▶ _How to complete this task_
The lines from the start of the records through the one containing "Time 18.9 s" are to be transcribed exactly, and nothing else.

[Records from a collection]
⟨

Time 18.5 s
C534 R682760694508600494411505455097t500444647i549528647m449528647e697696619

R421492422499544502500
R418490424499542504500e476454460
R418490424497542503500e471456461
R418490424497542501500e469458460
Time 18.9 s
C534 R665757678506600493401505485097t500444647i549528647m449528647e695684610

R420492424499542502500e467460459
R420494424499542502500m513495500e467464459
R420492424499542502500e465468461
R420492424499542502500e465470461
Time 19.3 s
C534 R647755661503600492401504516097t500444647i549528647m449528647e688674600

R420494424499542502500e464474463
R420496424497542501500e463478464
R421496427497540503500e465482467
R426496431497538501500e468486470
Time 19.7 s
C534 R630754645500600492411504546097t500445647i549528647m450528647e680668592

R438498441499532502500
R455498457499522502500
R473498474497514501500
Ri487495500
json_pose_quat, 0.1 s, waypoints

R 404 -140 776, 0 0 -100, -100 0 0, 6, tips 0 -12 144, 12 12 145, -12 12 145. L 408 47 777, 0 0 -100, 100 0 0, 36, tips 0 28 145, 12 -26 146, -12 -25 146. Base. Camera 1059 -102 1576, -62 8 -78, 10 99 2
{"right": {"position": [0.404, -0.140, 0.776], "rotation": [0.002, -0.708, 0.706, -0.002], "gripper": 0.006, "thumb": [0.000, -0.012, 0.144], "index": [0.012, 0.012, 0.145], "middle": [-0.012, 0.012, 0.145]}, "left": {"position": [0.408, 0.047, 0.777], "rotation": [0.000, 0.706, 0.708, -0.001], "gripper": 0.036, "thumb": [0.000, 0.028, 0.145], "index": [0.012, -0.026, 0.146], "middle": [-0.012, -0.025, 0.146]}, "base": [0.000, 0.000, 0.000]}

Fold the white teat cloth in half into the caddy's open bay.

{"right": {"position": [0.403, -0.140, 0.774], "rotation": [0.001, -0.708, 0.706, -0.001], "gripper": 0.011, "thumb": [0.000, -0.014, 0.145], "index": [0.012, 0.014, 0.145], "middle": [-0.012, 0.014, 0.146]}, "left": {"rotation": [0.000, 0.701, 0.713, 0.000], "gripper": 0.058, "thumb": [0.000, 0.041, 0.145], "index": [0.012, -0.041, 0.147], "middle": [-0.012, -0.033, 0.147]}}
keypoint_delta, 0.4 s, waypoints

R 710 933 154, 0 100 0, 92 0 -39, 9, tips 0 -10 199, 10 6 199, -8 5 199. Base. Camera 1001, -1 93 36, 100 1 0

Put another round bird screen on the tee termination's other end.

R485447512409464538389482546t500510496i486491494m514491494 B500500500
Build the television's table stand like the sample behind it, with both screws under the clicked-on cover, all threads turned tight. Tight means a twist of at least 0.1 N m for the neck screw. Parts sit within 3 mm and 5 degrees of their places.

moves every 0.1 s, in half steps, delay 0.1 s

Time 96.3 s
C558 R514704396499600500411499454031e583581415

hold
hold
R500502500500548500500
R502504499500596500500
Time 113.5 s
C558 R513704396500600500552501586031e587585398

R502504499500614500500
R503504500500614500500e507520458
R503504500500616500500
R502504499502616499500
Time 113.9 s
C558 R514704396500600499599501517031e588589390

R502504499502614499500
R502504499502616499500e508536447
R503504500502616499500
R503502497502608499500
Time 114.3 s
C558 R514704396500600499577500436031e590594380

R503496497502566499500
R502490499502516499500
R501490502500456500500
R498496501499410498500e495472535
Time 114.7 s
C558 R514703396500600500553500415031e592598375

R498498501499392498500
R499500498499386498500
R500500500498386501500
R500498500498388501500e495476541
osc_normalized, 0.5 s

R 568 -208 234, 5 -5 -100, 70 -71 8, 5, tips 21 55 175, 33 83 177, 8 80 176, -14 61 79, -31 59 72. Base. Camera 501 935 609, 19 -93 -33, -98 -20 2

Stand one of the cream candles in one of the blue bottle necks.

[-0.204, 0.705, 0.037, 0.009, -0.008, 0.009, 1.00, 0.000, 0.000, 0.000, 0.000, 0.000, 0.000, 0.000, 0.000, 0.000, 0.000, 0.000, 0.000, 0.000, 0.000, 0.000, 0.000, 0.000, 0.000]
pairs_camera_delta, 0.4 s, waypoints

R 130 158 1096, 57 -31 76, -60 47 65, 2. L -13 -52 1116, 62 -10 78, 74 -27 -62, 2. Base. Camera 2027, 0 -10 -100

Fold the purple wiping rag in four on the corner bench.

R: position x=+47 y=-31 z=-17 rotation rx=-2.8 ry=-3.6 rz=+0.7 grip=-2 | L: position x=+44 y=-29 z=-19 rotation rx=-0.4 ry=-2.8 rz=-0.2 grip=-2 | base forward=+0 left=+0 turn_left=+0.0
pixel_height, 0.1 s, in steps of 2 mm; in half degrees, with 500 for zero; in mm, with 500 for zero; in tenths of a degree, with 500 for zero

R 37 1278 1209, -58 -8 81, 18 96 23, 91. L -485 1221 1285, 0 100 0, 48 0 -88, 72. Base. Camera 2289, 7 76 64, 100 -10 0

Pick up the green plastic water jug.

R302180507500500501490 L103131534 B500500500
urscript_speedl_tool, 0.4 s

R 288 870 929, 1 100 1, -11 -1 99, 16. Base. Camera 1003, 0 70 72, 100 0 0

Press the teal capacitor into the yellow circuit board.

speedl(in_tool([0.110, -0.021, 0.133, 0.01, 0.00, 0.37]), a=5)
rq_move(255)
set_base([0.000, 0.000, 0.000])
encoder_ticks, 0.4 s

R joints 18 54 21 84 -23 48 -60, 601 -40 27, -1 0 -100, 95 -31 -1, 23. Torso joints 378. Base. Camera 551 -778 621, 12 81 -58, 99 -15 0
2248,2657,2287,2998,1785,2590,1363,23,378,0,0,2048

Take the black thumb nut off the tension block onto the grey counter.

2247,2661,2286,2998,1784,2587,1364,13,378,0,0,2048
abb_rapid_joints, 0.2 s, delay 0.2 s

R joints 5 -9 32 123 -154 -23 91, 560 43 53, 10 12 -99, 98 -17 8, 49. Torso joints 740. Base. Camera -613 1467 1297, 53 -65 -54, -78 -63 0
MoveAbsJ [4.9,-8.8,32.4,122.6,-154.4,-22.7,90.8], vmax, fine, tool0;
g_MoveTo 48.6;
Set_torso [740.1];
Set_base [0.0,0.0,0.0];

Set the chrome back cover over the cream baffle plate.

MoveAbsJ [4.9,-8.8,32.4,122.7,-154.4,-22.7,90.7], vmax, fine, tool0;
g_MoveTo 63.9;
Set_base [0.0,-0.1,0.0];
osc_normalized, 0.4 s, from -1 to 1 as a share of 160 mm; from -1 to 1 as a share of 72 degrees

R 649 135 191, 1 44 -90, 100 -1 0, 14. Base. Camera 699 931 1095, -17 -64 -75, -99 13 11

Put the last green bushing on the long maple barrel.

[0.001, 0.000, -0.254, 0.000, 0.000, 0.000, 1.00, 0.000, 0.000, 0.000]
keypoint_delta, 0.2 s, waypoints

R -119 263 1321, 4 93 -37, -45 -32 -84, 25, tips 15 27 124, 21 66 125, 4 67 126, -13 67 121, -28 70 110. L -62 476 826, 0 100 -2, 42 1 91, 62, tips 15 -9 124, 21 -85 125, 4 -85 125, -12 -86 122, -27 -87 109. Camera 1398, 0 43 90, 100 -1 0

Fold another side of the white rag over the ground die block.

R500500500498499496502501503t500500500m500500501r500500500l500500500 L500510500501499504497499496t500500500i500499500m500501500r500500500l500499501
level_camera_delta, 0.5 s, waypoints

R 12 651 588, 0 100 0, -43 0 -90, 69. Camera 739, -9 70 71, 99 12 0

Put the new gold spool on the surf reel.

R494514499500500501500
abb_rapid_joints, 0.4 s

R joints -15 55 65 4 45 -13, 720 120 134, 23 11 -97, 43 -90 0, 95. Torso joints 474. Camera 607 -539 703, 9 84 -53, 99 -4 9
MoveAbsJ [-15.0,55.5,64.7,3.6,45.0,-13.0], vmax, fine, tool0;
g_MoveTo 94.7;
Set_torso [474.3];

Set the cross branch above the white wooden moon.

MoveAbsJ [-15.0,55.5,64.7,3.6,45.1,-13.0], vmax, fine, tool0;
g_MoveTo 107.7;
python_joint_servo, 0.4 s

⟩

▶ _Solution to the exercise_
Time 18.5 s
C534 R682760694508600494411505455097t500444647i549528647m449528647e697696619

R421492422499544502500
R418490424499542504500e476454460
R418490424497542503500e471456461
R418490424497542501500e469458460
Time 18.9 s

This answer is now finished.